在表达概要页面(下图B)上,基于探针和样本的热图会随着用户向下滚动长长的探针列表而发生动态变化,从而提供了对不同样本之间不同表达模式的快速浏览。此外,还提供了数据集信息和指向 GEO 源数据集的链接。最后,在下载页面中提供了差异表达分析的结果。

图4 注释页面

 

文章总结

circExp 提供了circRNA数据浏览和搜索功能。对于每个数据集,库中都提供了概述。基于这些处理后的数据,作者发现了52个 circRNA 在20次或更多次的处理分析中差异表达的一致性。

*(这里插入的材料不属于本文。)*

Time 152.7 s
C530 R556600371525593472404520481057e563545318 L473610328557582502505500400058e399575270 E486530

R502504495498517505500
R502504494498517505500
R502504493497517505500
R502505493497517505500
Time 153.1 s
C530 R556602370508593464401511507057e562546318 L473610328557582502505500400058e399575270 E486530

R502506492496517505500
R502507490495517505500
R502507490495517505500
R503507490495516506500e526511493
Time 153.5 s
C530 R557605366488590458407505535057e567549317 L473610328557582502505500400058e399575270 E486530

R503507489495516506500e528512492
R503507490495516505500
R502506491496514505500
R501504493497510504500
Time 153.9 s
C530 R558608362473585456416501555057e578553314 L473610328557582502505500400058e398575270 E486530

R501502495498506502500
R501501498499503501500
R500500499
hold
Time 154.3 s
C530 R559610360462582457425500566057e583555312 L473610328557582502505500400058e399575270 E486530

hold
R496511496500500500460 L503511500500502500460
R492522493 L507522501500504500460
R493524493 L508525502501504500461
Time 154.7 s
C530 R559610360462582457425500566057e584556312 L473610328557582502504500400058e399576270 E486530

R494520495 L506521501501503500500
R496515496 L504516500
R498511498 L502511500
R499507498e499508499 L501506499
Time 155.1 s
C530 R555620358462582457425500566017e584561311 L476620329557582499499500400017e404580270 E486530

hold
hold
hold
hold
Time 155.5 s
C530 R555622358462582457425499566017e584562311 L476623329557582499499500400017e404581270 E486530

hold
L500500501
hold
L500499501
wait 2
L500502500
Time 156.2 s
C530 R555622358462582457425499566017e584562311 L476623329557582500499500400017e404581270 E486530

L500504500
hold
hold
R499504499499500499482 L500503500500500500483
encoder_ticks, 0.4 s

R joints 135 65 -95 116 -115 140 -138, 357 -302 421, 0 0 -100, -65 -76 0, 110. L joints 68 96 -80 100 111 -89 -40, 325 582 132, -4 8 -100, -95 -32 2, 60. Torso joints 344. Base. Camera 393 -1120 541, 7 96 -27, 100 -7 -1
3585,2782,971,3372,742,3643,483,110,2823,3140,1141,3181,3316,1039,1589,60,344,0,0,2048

在将这些 circRNA 映射到它们的亲本蛋白编码基因后,作者发现在癌症基因组图谱泛癌症数据集中,这些基因可能深刻地影响了10797名患者的生存。

总而言之,该数据库有助于识别对多种癌症类型有潜在诊断和预后意义的circRNA,方便了广大科研工作者对 circRNA 功能的研究。

数据库使用体验

在简单使用数据库之后,我发现该数据库有一些瑕疵:

Ÿ 该数据库是以数据集为单位的数据展现形式,即只能一个数据集一个数据集进行结果查找,这让结果很不直观

Ÿ 该数据库无法用 circBase ID 或circRNA基因组坐标查询,这是作者最大的 bug(希望作者能够改进)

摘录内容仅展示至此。